Here’s a fun fact: Last year, Alcohol & Tobacco Tax & Trade Bureau issued more certificates of label approval (COLAs) for imported product (98,114) than it did for domestic product (86,958), “thereby demonstrating the strong consumer demand for imported distilled spirits, wine and malt beverages,” Robert M. Tobiassen, president, National Association of Beverage Importers told TTB in a letter urging modernization of label rules. “Today’s world is clearly different than in 1935,” Tobiassen adds drily. Many core areas of label regulations date from Repeal of Prohibition.
One big change: Consumers in the U.S. “are intelligent and global in outlook and understanding,” he says, and “not only for alcohol beverages but for a huge range of consumer food and beverage products.”
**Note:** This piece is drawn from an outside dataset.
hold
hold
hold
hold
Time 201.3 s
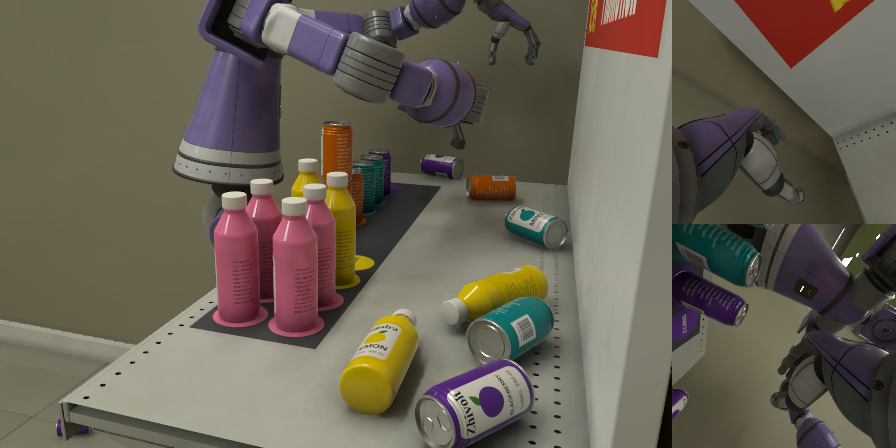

Consumers can read, interpret and understand truthful, accurate and specific information on labels and in advertisements. “Many areas of alleged confusion by consumers can be resolved immediately through their online search skills for information,” he says.
“The instant availability of information via the Internet provides consumers with a self-policing tool that far surpasses what TTB can do as a regulator in gauging or “second guessing” consumer deception through general regulations. Inaccurate, false, and unauthentic claims about a product can result in “brand death” in the marketplace via consumer complaints going virtual online,” Tobiassen says.
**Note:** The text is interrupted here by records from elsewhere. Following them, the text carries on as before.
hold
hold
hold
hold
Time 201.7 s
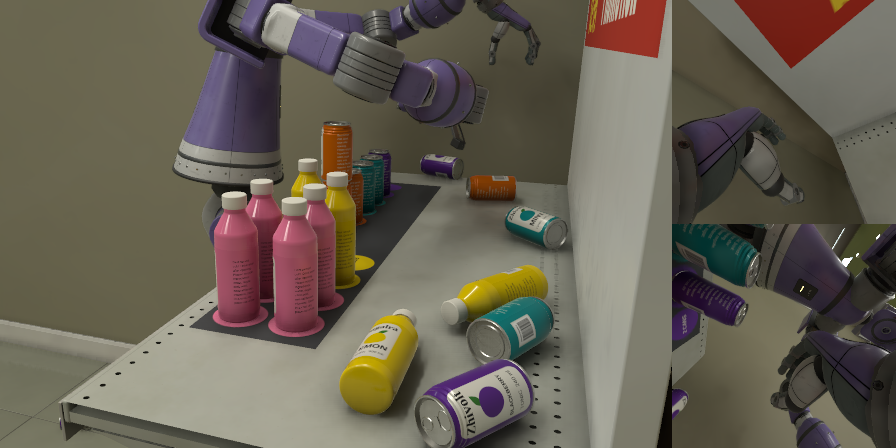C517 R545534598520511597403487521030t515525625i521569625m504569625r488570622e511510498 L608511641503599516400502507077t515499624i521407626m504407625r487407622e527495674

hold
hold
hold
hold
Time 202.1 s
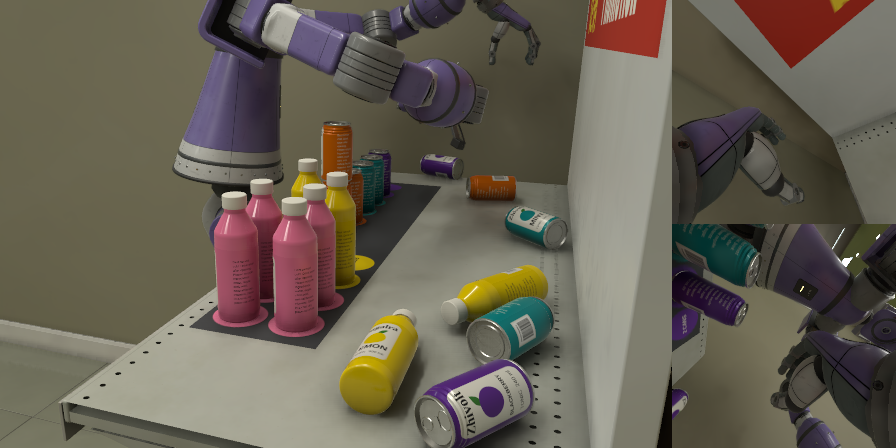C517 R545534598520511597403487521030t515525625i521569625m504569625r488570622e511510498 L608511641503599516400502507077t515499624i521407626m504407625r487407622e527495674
And through its commercial speech cases, the Supreme Court has significantly reduced “the zone of discretion” for TTB, setting a “high bar for the Federal Government in backing up and proving its claim that any one representation on a label or in an advertisement is misleading, Tobiassen says. He suggests TTB might be better off “waiting for consumer complaints about specific labels or advertisements than purely speculating in advance.”
In his comments, Tobiassen urges TTB to deal with private and controlled labels in a second round of proposed rulemaking. “Unlike other labeling topics this one implicates unfair trade practices because many questions arise by producers or importers of private label products on how they can distribute these products without facing allegations of trade practice violations,” he writes.
TTB routinely waives COLA requirements for product brought into the U.S. for use at trade shows and not for subsequent sales in the U.S. as well as samples used for soliciting orders. Tobiassen urges TTB to abandon the current waiver process and replace it with a notice to TTB and a three-year recordkeeping procedure by the importer. In addition, “the regulation could require all bottles and containers bear a firmly affixed strip label declaring the product is not for sale and is restricted to use only at a trade show or convention.
“This simplified process would greatly reduce the burden on importers with a commensurate resource relief on TTB,” he says, adding TTB has replaced application procedures with notice procedures in some other instances.
In his comment letter, Tobiassen joins with comments raised by the Tequila Regulatory Council in stressing the importance of TTB insuring that consumers aren’t misled by labels on products not eligible for distinctive categories of origin. He urges TTB to develop criteria to be used by TTB in recognizing product names and to issue a second notice of proposed rulemaking to seek comment on TTB’s proposed criteria.
He recommends suppliers be allowed to use barrels smaller than 50 gallons for aging. “No solid reason exists for denying flexibility to distillers in their production and development of products,” he says.
Since COLAs Online is a permanent cyberspace record of all approved COLAs, Tobiassen says there is no legitimate business reason to require importers to maintain these records on their premises. “Given the volume of imports, the retention of certificates for each shipment is extremely burdensome so the shortening of this period leads to a lesser regulatory burden and compliance time burden,” he says.
Tobiassen also recommends a number of other recordkeeping simplifications, including simply requiring COLA identification numbers to be on file with the importer, rather than a line-by-line listing of each COLA identification number, and a recognition that importers often rely on information from foreign producers.
NABI also recommends TTB clarify whether QR codes are labeling or advertising, allow imported wines as well as domestic wines to use the term “estate grown, “allow non-grape wines to use the names of American or foreign viticultural areas to provide more information to consumers.
Tobiassen said there’s no reason additional information on a label should be subject to type size uniformity. “Given the puffery and promotional nature of additional information, we believe there is good reason why current regulations do not require such uniformity and believe proposed regulations should clarify that uniformity is not required.”
TTB should allow successor entities to adopt COLAs, just as the proposed regulations allow adoption of approved formulas by a successor to the entity holding the approved formula,” he said.
Tobiassen notes that under a longstanding interpretation of the COLA requirement, TTB and its predecessor agencies required wineries and distiller to obtain a certificate of exemption for products produced and sold in a single state. The same requirement should apply to beer, he said.